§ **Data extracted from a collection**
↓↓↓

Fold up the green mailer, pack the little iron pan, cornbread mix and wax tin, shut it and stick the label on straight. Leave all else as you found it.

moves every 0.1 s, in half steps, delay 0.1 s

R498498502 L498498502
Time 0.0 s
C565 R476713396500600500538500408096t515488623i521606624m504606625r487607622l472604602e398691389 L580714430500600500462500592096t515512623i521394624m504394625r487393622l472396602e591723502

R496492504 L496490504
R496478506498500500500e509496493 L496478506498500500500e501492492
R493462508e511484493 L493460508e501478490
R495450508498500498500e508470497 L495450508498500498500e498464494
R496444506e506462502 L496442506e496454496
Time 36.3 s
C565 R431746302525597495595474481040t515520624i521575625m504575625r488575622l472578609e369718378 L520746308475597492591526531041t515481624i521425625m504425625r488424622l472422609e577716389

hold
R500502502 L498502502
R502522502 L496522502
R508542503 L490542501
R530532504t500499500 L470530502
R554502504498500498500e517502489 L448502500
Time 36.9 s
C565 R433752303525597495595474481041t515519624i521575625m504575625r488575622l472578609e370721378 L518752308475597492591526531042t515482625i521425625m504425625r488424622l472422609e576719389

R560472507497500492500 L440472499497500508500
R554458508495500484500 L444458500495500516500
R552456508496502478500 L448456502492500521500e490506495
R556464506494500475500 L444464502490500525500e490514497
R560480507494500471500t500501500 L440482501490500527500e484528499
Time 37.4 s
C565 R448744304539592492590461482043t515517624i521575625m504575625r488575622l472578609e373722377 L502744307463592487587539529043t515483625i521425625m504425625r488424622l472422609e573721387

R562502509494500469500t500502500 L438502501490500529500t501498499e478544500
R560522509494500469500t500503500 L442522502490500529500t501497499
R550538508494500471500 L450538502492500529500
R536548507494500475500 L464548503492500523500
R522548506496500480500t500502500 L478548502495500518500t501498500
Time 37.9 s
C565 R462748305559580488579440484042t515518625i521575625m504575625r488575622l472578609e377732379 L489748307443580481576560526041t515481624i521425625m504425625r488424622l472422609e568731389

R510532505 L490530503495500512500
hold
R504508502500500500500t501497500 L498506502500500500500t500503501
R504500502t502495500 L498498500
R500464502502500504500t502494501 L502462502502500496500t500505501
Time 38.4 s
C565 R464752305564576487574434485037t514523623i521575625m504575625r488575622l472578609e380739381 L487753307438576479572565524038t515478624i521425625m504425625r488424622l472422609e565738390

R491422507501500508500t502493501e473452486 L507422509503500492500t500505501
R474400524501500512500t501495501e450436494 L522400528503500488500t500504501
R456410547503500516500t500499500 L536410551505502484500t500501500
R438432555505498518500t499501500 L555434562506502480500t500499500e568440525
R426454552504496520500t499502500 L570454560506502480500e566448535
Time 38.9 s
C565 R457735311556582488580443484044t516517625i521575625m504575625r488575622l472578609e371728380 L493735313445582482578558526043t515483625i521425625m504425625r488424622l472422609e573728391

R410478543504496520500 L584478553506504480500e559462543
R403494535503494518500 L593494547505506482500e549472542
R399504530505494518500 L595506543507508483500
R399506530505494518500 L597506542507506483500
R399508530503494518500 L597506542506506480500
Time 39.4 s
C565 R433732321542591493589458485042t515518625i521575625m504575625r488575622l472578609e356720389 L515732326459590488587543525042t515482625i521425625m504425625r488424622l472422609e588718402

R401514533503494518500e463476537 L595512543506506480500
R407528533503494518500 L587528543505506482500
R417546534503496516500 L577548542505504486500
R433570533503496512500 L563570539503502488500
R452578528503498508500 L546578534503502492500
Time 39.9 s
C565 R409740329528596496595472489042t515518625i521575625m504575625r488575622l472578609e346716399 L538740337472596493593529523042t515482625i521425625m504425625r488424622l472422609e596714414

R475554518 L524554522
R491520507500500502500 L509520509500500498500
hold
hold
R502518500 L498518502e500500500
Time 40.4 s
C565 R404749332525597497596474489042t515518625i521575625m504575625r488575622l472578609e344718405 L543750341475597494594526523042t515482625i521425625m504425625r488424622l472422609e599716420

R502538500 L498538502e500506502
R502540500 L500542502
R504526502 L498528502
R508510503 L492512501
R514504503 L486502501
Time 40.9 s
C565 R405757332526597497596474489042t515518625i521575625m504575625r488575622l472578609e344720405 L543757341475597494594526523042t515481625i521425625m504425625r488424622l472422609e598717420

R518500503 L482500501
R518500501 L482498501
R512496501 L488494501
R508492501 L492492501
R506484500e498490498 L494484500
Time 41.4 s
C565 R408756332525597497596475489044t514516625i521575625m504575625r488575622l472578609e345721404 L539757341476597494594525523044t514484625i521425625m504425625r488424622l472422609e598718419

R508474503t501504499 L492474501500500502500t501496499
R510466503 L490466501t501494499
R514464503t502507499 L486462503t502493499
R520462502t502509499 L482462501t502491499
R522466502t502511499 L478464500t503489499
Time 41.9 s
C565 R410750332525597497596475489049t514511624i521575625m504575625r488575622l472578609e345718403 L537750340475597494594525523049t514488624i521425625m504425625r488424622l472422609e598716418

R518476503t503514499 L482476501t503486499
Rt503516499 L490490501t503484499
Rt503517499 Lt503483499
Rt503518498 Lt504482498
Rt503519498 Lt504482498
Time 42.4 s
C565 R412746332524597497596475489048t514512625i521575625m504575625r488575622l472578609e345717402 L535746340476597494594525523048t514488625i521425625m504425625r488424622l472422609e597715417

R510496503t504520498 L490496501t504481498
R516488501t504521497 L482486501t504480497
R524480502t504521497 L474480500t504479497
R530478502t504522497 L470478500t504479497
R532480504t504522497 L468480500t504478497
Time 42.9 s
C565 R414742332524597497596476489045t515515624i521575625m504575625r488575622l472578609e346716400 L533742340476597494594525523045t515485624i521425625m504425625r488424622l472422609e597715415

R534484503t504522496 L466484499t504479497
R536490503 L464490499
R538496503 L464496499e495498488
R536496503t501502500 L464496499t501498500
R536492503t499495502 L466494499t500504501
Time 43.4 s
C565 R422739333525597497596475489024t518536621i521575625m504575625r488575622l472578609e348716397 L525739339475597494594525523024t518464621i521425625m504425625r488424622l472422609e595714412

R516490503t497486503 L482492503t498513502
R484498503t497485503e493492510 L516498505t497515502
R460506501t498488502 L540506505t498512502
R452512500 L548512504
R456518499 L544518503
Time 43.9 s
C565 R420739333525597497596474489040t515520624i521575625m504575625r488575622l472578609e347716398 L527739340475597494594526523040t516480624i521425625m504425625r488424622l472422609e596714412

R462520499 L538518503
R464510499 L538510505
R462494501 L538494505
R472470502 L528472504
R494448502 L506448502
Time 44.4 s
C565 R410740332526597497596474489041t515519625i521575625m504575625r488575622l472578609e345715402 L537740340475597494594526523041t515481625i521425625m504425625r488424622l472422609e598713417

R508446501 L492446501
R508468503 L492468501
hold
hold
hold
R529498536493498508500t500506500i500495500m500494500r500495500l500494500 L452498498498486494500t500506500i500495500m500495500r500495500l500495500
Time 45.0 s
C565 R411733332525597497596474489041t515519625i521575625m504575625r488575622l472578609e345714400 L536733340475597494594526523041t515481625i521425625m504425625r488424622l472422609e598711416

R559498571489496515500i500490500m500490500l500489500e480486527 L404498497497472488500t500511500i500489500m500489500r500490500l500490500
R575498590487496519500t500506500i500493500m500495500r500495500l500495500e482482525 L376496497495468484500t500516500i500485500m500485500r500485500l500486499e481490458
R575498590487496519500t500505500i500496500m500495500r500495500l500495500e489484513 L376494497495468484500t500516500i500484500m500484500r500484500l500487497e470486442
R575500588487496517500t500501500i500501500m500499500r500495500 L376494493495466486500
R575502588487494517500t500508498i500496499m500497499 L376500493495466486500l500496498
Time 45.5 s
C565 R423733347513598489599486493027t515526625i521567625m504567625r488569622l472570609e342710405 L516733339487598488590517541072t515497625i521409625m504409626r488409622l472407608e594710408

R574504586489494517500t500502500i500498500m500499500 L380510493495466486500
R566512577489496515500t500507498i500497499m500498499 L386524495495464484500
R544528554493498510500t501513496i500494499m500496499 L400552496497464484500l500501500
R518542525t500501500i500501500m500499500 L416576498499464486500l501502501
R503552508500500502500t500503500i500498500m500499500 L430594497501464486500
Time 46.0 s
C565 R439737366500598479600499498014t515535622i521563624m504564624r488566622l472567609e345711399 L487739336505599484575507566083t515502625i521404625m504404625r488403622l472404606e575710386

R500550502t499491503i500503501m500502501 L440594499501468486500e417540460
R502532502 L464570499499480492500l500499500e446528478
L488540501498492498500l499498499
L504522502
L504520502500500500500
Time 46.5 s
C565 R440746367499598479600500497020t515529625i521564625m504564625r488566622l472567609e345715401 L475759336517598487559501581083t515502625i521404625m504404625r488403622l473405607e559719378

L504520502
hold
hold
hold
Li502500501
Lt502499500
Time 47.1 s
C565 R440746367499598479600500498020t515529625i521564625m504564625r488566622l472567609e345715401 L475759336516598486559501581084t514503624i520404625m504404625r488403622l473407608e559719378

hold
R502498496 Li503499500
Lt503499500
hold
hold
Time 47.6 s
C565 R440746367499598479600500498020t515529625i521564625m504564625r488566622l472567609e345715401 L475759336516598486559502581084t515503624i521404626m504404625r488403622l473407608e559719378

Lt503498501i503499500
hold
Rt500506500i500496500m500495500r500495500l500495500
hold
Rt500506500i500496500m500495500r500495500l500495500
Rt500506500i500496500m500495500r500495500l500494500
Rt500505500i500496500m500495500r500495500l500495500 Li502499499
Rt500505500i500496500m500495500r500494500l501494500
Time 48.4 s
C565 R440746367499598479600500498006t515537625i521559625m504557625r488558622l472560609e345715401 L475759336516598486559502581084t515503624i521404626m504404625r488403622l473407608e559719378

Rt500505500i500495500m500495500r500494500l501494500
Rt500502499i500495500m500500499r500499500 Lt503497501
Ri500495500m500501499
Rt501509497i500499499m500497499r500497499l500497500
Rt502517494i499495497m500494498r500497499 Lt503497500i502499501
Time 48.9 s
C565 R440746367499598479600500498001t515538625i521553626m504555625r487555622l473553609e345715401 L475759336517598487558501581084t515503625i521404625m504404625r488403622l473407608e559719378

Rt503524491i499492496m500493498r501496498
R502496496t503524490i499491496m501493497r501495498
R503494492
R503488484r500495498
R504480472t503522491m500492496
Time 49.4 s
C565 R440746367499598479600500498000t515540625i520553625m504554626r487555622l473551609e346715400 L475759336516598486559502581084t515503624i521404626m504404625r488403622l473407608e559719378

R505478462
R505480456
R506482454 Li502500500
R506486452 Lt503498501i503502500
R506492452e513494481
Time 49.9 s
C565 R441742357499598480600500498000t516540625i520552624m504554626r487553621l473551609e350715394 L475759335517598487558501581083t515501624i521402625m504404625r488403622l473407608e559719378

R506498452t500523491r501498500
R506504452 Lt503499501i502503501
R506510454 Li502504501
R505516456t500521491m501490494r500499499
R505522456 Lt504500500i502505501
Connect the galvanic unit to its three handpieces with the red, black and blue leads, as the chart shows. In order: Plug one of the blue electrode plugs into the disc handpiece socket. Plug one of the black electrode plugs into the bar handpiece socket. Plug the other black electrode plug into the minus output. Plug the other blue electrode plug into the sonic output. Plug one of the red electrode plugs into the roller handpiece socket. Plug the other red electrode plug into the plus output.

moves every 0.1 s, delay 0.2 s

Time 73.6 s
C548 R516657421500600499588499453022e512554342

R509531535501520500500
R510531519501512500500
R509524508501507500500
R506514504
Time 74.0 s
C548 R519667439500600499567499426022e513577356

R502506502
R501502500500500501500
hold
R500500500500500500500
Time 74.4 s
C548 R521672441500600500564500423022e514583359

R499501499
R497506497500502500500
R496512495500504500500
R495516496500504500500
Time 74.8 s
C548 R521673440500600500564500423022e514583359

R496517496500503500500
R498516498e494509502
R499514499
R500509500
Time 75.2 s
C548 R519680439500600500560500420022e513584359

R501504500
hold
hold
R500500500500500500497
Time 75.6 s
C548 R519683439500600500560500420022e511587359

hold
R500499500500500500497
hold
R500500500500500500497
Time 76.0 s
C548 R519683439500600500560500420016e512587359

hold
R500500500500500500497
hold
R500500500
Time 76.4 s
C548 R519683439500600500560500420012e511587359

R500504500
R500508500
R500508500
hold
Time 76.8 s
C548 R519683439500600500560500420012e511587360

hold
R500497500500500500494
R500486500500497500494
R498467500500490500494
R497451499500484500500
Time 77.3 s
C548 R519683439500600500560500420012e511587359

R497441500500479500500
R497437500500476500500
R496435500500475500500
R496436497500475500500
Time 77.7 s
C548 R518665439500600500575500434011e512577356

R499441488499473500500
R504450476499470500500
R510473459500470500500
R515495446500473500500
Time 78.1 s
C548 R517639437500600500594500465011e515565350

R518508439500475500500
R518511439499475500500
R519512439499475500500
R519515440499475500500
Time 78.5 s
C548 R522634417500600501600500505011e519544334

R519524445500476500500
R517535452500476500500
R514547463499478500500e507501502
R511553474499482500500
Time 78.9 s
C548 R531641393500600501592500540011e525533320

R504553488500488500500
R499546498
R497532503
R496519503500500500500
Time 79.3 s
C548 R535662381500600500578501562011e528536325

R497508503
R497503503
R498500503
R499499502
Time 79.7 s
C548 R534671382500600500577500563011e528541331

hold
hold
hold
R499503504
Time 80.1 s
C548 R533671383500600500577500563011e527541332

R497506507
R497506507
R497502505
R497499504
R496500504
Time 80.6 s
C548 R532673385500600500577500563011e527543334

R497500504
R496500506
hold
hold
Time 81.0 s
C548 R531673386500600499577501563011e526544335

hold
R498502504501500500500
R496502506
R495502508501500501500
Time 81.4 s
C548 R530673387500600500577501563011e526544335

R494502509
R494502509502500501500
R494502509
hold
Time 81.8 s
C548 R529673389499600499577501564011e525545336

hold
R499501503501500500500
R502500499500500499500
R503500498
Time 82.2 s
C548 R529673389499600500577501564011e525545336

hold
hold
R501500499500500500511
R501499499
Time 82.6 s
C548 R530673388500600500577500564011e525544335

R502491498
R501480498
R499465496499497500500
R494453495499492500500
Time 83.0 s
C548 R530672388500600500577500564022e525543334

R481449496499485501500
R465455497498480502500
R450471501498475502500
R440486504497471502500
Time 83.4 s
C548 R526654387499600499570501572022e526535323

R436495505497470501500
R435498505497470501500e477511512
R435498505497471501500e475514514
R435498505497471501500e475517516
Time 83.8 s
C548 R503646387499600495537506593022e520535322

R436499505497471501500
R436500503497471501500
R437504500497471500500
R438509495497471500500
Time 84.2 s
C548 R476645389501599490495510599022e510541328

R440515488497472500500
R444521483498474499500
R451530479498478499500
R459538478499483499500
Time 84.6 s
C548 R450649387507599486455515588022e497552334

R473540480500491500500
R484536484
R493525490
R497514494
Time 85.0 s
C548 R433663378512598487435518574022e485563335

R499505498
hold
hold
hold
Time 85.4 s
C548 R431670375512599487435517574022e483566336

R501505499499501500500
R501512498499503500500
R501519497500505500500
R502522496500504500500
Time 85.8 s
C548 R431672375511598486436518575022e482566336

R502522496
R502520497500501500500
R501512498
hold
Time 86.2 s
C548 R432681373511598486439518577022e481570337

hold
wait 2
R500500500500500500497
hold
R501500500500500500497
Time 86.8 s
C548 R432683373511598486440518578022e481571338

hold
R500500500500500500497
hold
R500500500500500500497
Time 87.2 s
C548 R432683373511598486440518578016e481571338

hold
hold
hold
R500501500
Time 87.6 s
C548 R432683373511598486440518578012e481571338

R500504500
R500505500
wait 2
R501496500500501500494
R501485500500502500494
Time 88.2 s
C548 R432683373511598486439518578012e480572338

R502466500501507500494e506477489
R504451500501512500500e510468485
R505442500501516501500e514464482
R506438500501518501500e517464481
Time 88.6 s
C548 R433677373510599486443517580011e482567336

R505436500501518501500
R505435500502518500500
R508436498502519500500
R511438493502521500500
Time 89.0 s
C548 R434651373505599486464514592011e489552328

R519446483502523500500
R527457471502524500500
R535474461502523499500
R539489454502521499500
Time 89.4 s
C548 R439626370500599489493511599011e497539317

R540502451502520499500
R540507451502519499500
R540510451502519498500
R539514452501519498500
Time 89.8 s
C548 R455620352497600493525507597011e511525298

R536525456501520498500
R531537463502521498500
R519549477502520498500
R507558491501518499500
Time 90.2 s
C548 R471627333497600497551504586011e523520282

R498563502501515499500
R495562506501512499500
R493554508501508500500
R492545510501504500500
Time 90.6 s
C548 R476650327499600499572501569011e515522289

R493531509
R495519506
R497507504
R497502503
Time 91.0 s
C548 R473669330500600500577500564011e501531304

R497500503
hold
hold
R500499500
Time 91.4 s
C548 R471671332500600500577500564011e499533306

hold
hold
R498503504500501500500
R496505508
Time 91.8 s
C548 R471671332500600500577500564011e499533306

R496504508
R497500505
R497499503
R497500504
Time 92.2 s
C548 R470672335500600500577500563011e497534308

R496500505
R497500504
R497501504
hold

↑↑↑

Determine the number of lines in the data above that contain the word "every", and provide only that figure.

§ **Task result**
2